HALIFAX -- The COVID-19 pandemic has highlighted the need for a national strategy on grief, advocates say.

"Our fear is that this pandemic is going to turn into this kind of pandemic of grief,” said Paul Adams, spokesperson for the Canadian Grief Alliance.

“If we aren't there to support people in these difficult times then we are going to have a huge burden of mental illness.”

The Canadian Grief Alliance says there is no current national strategy for dealing with grief in the country and it is looking for the federal government to invest $110 million into research and programming.

“None of it would be for bricks and mortar,” said Adams. ”It would all be for programing, things like, for example, giving free bereavement counselling that doesn't exist for most people, creating in this lockdown period, online support groups. A big area of concern for us are health-care workers."

With restrictions in place due to COVID-19, Adams says this is an unprecedented situation because everyone is cut off from their loved ones.

"You have people who are separated from the loved one who’s dying, who can't be at the death bed, who can't even see whether they've been getting the care that one would hope, that they're not even able to have a normal funeral or commemoration. They're not able to have family fill up the house and make you lasagna, all those things we associate with that period of grief,” said Adams.

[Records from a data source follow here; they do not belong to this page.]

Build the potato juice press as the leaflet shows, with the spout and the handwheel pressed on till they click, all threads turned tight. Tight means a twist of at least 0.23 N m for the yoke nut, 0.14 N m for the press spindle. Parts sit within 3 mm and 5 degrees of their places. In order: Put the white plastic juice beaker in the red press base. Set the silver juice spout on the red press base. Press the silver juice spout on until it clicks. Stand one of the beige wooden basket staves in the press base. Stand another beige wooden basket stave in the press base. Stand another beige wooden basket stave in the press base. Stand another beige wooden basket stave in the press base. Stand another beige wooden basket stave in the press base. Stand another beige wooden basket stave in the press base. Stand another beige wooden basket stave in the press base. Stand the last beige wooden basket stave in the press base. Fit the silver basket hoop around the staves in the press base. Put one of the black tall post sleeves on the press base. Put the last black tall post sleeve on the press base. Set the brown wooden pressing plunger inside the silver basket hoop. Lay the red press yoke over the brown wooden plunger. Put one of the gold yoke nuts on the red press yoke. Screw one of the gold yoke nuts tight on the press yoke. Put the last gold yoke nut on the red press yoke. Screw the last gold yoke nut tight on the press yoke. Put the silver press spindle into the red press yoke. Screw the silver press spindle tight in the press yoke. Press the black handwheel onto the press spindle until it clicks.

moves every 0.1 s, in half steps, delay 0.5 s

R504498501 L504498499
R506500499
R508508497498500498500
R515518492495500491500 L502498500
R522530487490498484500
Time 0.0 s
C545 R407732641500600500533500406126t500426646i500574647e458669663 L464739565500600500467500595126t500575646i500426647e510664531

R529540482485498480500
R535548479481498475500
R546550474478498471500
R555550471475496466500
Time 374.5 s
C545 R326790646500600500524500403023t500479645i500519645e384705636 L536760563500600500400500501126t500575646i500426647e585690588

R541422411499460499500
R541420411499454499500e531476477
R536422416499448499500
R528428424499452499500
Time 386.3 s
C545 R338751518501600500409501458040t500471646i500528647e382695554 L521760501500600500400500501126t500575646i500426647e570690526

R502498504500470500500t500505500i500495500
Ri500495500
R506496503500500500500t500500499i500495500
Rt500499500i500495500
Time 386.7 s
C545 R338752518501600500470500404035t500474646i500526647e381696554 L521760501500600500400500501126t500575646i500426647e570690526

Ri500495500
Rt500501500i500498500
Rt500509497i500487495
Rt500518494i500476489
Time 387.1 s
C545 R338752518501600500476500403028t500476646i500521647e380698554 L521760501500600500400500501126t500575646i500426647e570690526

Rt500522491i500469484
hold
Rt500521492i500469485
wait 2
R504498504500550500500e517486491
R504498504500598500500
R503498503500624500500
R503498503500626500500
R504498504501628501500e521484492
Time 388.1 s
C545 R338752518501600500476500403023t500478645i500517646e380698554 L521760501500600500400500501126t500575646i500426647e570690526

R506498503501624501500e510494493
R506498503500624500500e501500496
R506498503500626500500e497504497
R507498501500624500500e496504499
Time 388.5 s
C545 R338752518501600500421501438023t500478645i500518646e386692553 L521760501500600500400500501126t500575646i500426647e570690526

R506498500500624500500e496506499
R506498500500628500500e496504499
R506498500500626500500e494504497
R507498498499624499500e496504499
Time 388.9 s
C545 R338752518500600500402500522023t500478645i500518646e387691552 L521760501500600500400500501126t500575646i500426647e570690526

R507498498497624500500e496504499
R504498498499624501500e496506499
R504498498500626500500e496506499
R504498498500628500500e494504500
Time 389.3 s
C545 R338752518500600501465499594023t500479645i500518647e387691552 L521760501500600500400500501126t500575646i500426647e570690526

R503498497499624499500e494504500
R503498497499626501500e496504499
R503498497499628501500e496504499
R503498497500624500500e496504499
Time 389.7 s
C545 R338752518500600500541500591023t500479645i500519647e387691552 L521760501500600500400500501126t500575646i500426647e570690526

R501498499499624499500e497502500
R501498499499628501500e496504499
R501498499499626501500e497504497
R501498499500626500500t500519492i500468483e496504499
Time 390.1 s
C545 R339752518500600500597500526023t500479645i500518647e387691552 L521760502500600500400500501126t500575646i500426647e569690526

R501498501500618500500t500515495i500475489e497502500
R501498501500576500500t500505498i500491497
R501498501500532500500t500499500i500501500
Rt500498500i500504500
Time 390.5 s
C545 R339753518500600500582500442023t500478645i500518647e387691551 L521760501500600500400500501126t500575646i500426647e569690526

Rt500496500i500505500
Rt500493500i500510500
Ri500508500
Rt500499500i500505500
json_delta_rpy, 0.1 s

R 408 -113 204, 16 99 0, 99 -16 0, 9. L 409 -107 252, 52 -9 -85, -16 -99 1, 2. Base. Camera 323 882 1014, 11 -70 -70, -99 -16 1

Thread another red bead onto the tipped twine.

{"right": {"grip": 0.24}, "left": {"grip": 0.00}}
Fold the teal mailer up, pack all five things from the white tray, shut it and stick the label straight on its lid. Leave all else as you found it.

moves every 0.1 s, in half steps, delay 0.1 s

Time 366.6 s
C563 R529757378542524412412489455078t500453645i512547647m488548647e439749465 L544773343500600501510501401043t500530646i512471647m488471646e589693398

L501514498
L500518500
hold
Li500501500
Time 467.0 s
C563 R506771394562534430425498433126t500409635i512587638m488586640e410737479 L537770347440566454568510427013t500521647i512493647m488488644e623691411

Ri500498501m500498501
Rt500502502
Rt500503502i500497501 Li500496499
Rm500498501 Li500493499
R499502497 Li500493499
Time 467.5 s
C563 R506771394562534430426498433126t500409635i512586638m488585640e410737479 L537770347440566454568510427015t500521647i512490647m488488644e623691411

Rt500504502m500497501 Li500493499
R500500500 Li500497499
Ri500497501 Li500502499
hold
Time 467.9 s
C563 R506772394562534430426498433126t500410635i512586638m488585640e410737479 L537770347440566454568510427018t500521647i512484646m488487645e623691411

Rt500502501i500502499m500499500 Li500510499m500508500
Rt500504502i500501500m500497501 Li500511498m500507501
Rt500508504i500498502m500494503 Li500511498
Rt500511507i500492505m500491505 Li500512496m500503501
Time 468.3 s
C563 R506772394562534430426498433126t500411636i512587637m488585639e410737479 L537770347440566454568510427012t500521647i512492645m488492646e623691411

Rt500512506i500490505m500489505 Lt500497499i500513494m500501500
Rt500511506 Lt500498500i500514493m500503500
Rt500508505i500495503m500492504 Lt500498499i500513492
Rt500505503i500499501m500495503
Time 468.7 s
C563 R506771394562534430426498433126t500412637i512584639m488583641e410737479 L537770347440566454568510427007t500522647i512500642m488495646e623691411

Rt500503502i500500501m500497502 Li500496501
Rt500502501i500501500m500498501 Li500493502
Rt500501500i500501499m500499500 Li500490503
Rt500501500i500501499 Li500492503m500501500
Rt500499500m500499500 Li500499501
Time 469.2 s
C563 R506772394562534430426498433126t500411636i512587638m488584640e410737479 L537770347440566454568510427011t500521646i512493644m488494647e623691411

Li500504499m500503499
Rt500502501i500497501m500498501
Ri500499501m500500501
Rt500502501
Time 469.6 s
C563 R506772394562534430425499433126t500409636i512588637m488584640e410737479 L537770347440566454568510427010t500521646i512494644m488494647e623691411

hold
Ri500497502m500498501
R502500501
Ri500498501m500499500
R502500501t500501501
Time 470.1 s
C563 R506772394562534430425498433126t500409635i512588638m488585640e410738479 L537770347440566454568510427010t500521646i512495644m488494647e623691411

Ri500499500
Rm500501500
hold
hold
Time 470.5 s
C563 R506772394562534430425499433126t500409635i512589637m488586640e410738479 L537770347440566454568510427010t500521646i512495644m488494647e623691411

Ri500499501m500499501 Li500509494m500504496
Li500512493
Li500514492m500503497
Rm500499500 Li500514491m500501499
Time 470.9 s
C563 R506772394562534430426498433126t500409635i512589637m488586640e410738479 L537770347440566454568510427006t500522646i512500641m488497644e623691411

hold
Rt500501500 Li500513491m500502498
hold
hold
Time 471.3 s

"Remember, this doesn’t just affect the loved ones of people who have died of COVID. People who died of cancer or heart disease or car accidents, their families are also separated from each other."

Adams believes there was already an existing need for a grief strategy, but it was ramped up because of the pandemic. He says mental health programs which currently exist don't cover grief.

"When grief is complicated, that grief can turn into serious, long-term mental health and even physical health issues. So, it may turn into depression, it may turn into anxiety, it may turn into suicidal thoughts or PTSD and these are things that grief can turn into if you don't get support at the time and if the normal process is complicated,” he said.

"Grief is really our biggest elephant in the room and definitely really noticeable right now in this province,” said Serena Lewis, a bereavement, grief and wellness co-ordinator in Nova Scotia -- a province that is reeling from multiple tragedies.

In less than two months, 55 people have passed away from COVID-19 in Nova Scotia -- the majority at one-long term care home -- and 22 people were senselessly killed in Canada’s worst mass shooting. Six members of the Canadian Armed Forces lost their lives in a helicopter crash overseas and the active search for a missing three-year-old boy recently ended, after there was no sign of the toddler.

Lewis says the pandemic has made many people aware of the lack of resources available for dealing with grief.

"I've spent my entire career, over the last 20 years working for corrections, I've worked alongside First Nations communities, I've worked with schools, I've worked in hospice palliative care, seniors in long-term care and there's never been consistency in access to grief support,” she said.

Lewis says the Canadian Grief Alliance is working to create public awareness around the topic.

"Grief is not a mental illness and I think it gets lumped into that,” she said.

“I think we have got to pull that apart and look at, what is grieving? Who grieves? And who is not even getting access to resources at all? I mean, if you really look at what we have and if you look at what's happened with our tragedy that's occurred, with COVID, we scrambled to pull teams together."

Lewis says, although people have been grieving forever, there continue to be gaps in services.

"This alliance is a really important piece of pulling this together and highlighting the need that grief needs to be put on our radar. It's probably one of our biggest social justice issues right now."

Lewis believes Canada is overdue for a national strategy.

"The pandemic has definitely heightened the need that people are seeing right now,” she said. “All of the traditional ways that we had, gatherings and rituals and meetings, those are not being held, or being held in different ways. So, we're trying to be creative, but it's sporadic. But my question is, where did you go to a consistent group before the pandemic?” she said.

"This is not a mental illness, again, I keep reiterating that to people but it is something that requires skills, it requires consistency, it requires education and the strategy I think is going to be that great opportunity that we can collectively start to make it consistent, but actually look at who are we missing in our grieving resources that we have currently."